I can argue both sides of this and do daily as health is what I do. Like most things in life, there is a time and place for medication and interventions. The better question we should ask is “why” and “what?”

Why do we need the intervention and what will the cost of it be…

This can be applied to almost any medication, but for sake of this topic it will be around GLP’s and food.

I’ve discussed the potential long term side effects of GLP’s here, but can do so again if anyone needs a recap. I again, hold no judgment for anyone who uses them.

But what is coming next is my concern and the discussion here.

The “why” for most was “because the food industry makes addictive food.” So pharma saw an opportunity and solved a problem- obesity. Smart business move.

But let’s not forget what comes next- the food industry will have an answer and is already working on new ways to make food work around GLP’s as they are taking a financial hit- article below.

People are letting two of the largest industries control their food and their health. This hole will only get deeper if this cycle is continued.

So this topic is one of science and now potentially morals one could argue. I’m curious to know everyone’s thoughts and position on it, and why.

How does this pertain to bodybuilding- our life revolves around food, health and many are hailing GLP’s as the next best addition to this sport.

Disclaimer- I know many will want to ask what RFK will do. All I will simply say is “we hope he does what is right.” Leave it at that as we all know the rules here.

As always, enjoy and welcome a good discussion.

 
I am not real knowledgeable on the topic but when i did a quick search recently i came up with 30% of people dropped out of the study from side effects. Something like 18% regained their weight in a year after stopping use of the drug. And that is just the real short term which costs money and did no real good it seems. I doubt the number of people that used the drug and will keep the weight off for 10 years or more is likely small. So i question if the cost is worth it to society in the long run as that money could be spent elsewhere. In the end changing lifestyle is the only real solution other then being drugged out for the rest of many people lives. And what is the cost of that.
 
I am not real knowledgeable on the topic but when i did a quick search recently i came up with 30% of people dropped out of the study from side effects. Something like 18% regained their weight in a year after stopping use of the drug. And that is just the real short term which costs money and did no real good it seems. I doubt the number of people that used the drug and will keep the weight off for 10 years or more is likely small. So i question if the cost is worth it to society in the long run as that money could be spent elsewhere. In the end changing lifestyle is the only real solution other then being drugged out for the rest of many people lives. And what is the cost of that.
I’ll add to this that compliance has been an obstacle to date from my experience.

Many of the targeted customers/patients that these are designed for are not willing to do a shot- they’re too lazy, hate needles etc or use too much and quickly feel/regret it.

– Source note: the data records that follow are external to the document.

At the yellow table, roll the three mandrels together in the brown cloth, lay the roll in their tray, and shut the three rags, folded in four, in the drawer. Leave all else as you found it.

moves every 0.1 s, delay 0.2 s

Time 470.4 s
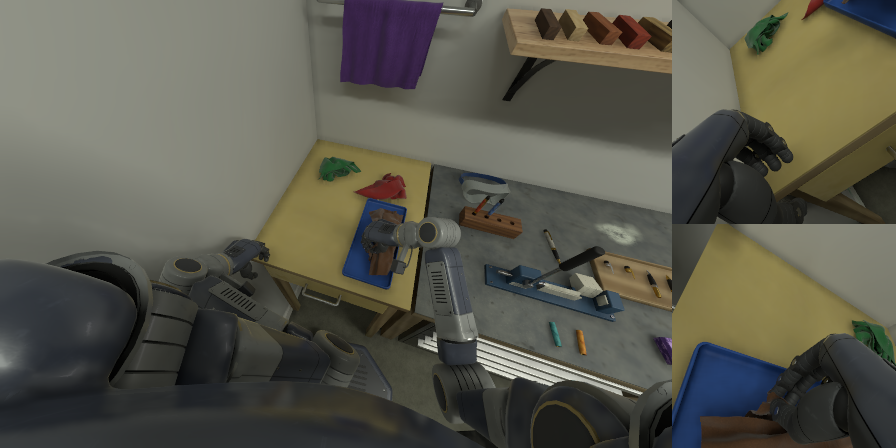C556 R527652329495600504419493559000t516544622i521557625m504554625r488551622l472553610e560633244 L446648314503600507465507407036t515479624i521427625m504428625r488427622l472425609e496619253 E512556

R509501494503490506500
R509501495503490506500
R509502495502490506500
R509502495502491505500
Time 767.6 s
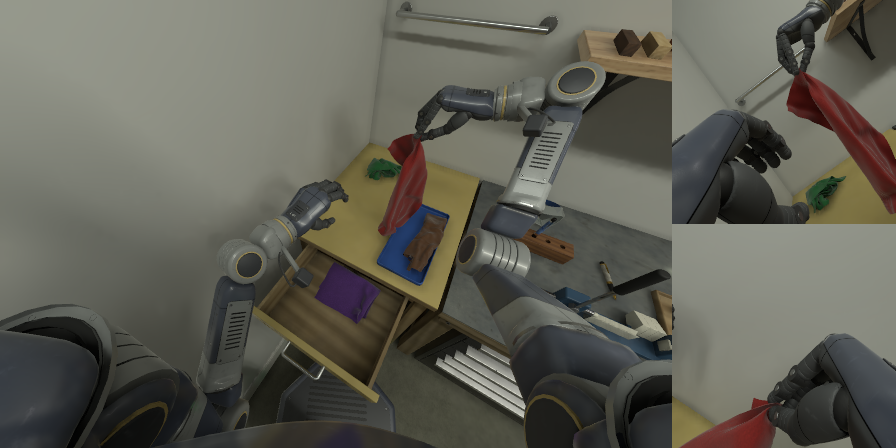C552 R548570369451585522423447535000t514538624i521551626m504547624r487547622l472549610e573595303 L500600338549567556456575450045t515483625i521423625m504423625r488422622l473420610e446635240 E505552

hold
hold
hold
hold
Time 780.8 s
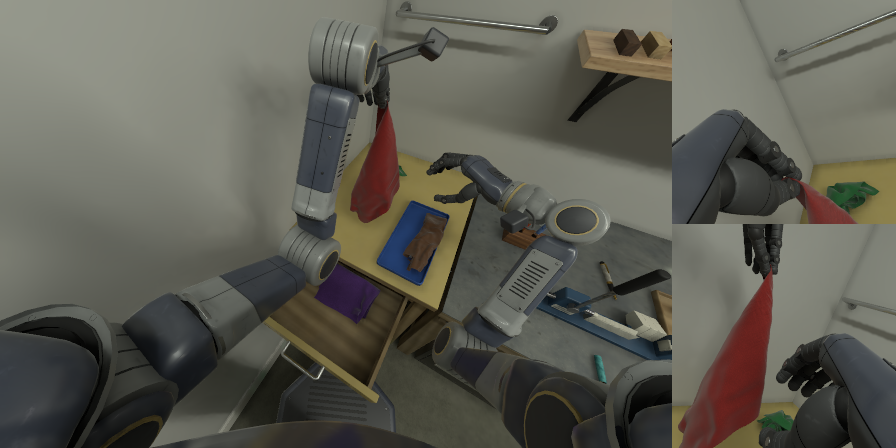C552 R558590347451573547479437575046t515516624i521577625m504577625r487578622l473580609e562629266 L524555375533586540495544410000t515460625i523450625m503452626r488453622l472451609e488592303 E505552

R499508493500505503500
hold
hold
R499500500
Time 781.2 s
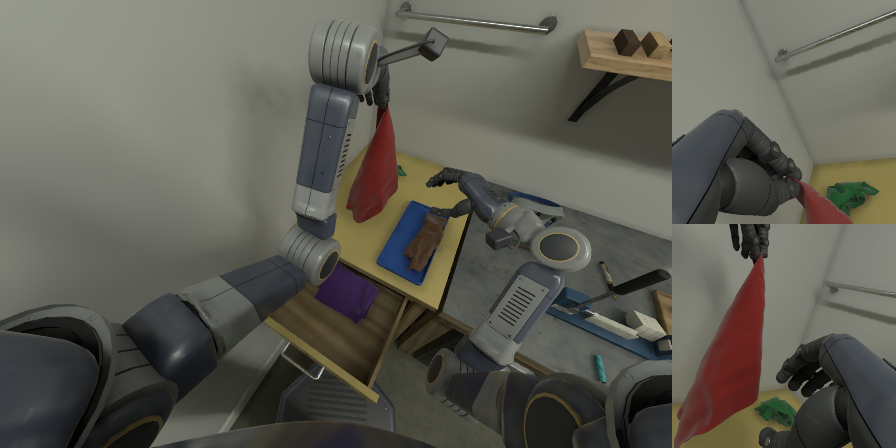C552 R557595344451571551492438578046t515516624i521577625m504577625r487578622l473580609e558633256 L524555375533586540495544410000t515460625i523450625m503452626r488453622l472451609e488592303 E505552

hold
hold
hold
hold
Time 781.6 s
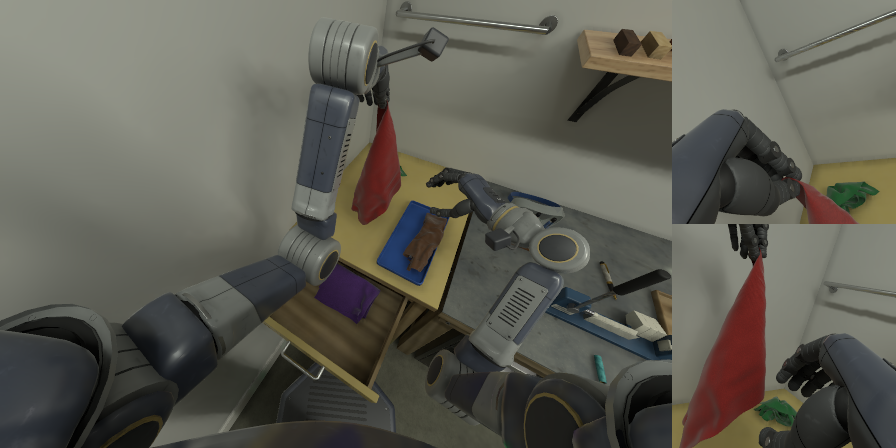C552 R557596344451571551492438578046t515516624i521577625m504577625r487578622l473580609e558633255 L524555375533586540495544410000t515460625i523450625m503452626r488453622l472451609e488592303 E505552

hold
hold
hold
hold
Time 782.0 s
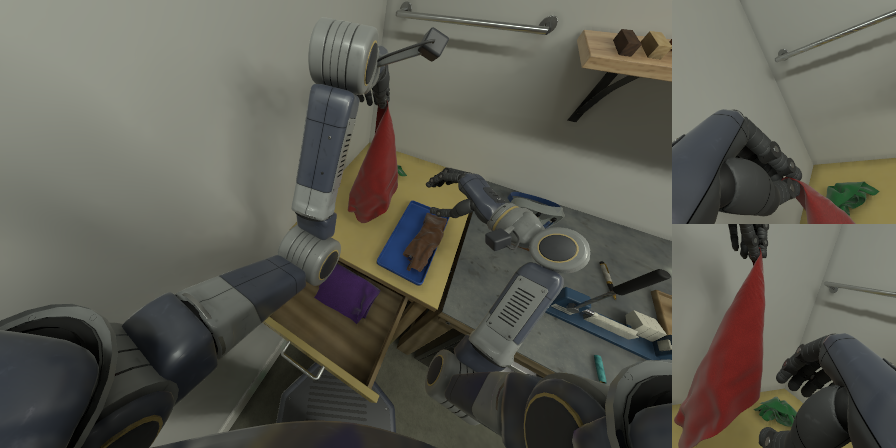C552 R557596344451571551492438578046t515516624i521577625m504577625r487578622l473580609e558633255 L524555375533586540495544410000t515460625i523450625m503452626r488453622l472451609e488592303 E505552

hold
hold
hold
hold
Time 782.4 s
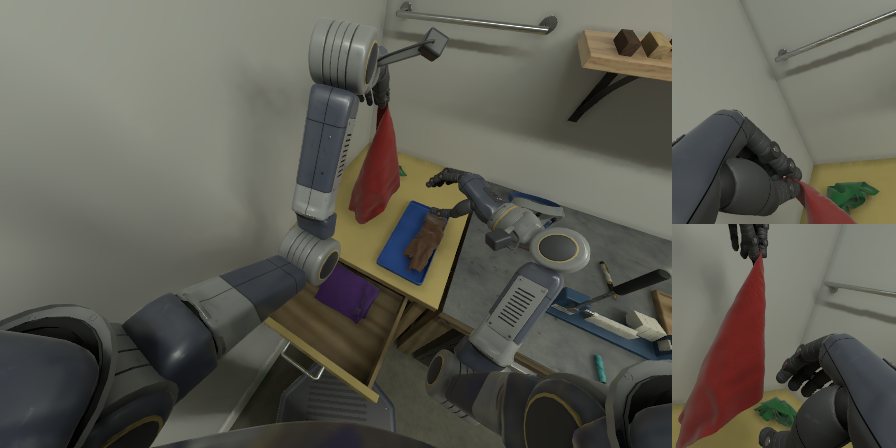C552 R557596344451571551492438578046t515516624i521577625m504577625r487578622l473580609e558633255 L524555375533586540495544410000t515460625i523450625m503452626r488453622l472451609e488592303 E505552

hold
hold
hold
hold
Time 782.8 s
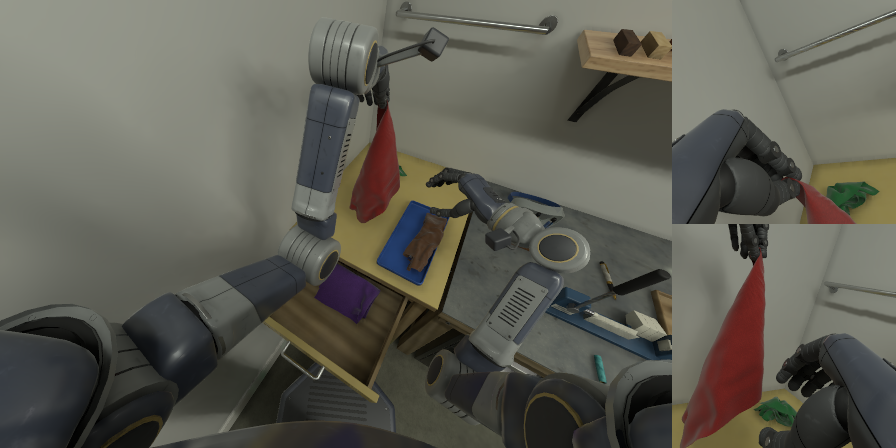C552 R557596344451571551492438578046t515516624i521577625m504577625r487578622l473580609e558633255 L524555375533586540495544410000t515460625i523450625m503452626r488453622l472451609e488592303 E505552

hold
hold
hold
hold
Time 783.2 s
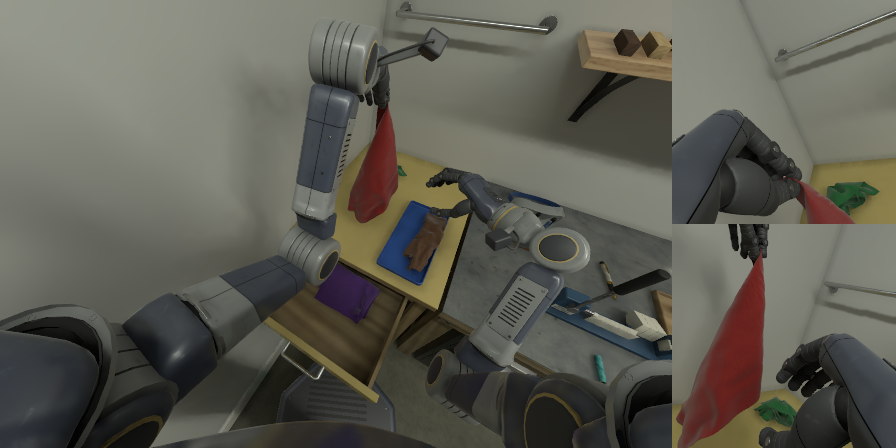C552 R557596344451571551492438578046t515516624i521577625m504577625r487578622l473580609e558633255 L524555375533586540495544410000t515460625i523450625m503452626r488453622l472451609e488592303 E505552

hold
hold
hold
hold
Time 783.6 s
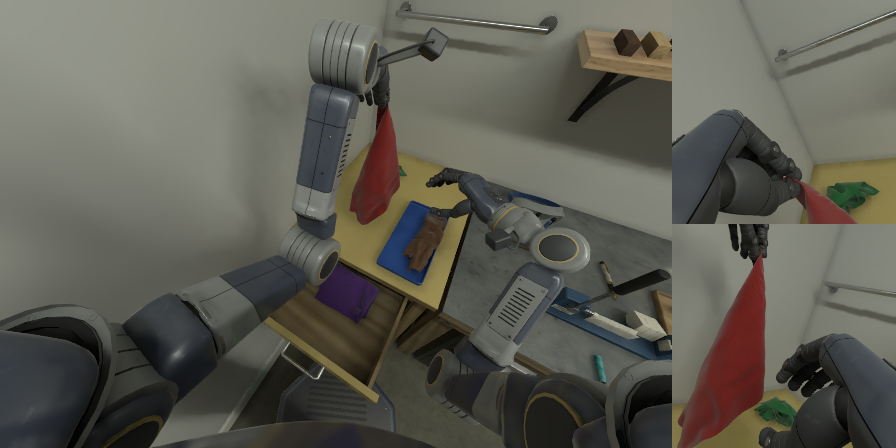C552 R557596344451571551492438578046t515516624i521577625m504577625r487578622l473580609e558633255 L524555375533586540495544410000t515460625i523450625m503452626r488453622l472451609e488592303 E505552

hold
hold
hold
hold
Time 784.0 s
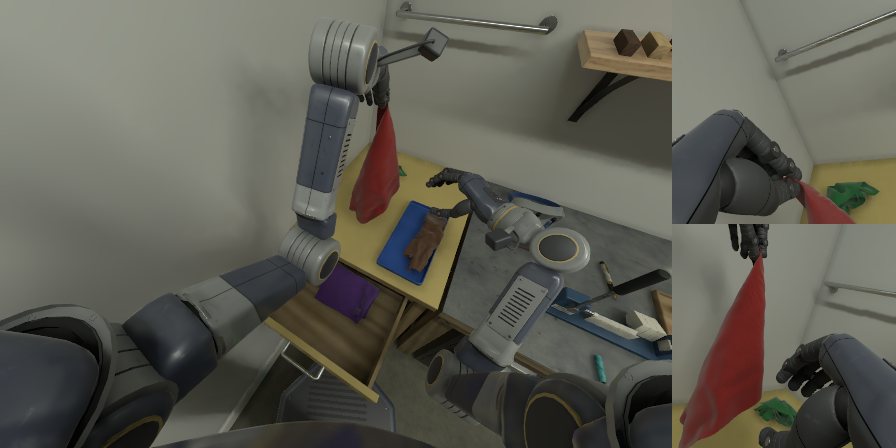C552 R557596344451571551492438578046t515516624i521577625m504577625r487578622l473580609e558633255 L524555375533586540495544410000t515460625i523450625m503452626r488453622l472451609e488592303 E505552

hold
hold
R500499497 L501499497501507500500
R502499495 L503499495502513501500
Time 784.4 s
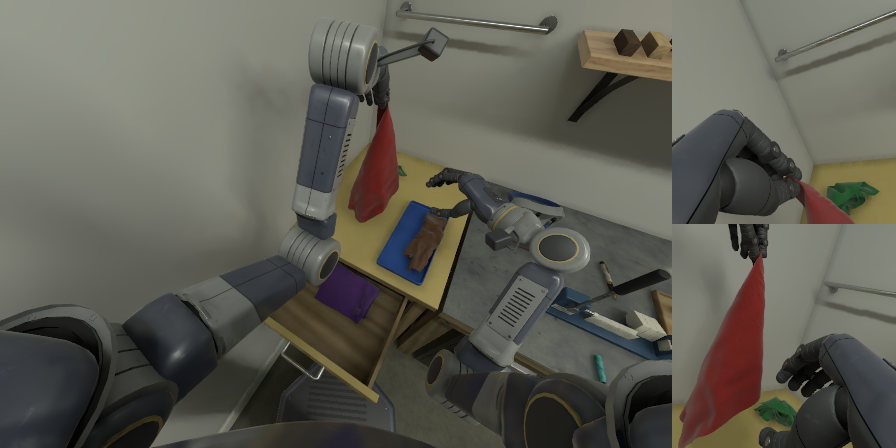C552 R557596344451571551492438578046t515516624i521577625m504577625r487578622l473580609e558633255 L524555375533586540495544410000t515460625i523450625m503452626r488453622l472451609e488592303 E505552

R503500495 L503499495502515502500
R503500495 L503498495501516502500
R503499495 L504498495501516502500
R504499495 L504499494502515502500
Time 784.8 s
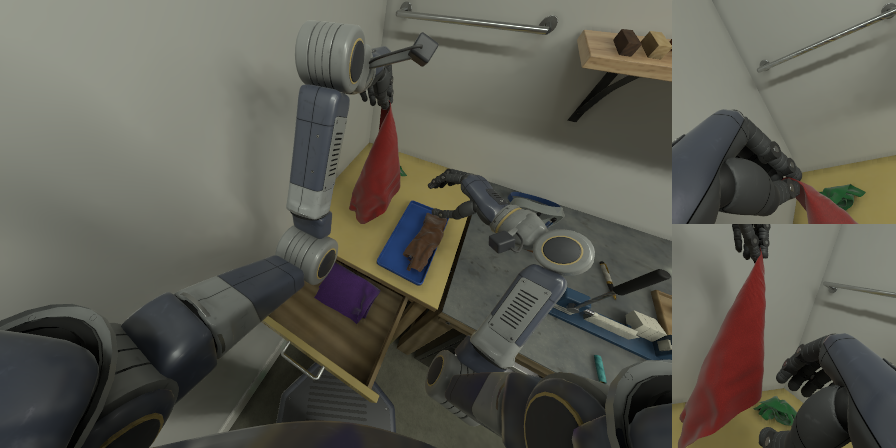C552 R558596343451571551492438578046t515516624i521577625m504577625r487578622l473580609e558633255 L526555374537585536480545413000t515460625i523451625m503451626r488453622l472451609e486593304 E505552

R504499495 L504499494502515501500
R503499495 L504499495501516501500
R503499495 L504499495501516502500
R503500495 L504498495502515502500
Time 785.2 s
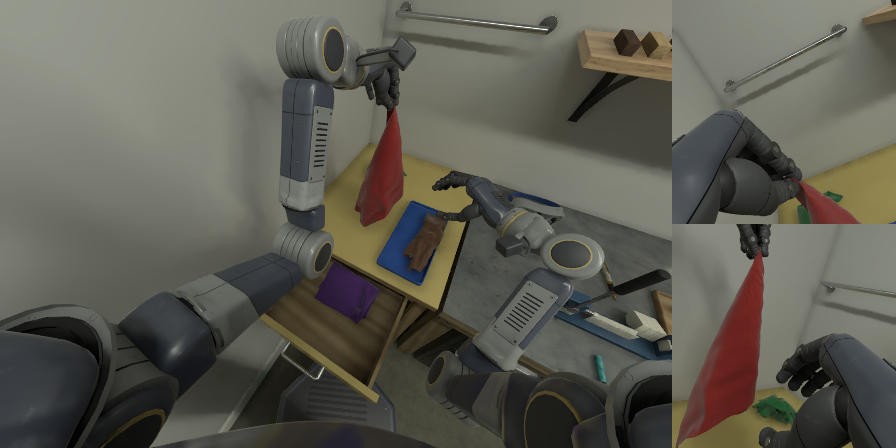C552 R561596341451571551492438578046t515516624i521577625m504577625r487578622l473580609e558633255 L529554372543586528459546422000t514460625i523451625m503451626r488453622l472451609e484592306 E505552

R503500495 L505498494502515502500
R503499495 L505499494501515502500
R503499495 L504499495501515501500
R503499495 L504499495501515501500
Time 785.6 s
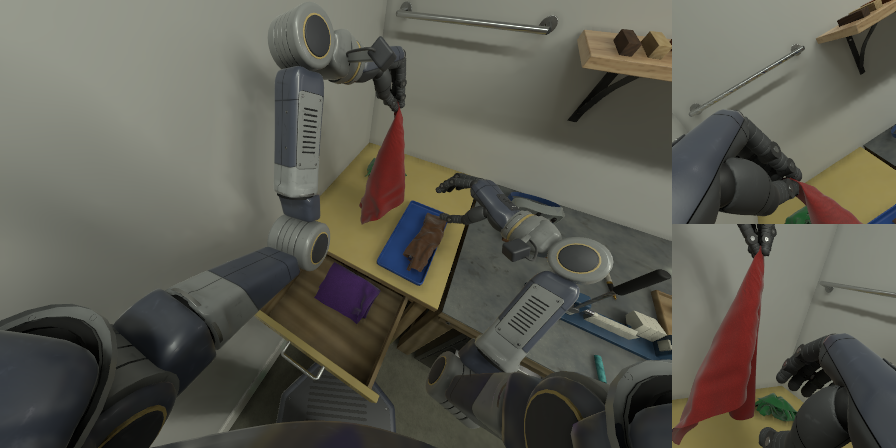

The recent weight loss drug list that was shared here on PM reflects that as they are coming out with pill versions to eliminate that obstacle.
 
There is a dark side to all this for sure. I feel that those that titrate up the higher doses as prescribed are going to fuck something up in the long run. Tirzepatide and semaglutide both are listed for possible risks of medullary thyroid cancer which is the bad kind.
Negative effects for me have been hair loss and disruption in sleep and some constipation. I don't plan on staying on forever and am switching to Tirzepatide in March or April.
 
I am not real knowledgeable on the topic but when i did a quick search recently i came up with 30% of people dropped out of the study from side effects. Something like 18% regained their weight in a year after stopping use of the drug. And that is just the real short term which costs money and did no real good it seems. I doubt the number of people that used the drug and will keep the weight off for 10 years or more is likely small. So i question if the cost is worth it to society in the long run as that money could be spent elsewhere. In the end changing lifestyle is the only real solution other then being drugged out for the rest of many people lives. And what is the cost of that.
I agree with this. Bodybuilding and long term fitness adherence requires discipline. This is a substitute for discipline, not even to mention the sides we know about...and the long term effects we will start to see in the coming years.
 
My stepdad was on the full dose for over a year and went partially blind. Turns out this is a side effect that's becoming more known. non-arteritic anterior ischemic optic neuropathy.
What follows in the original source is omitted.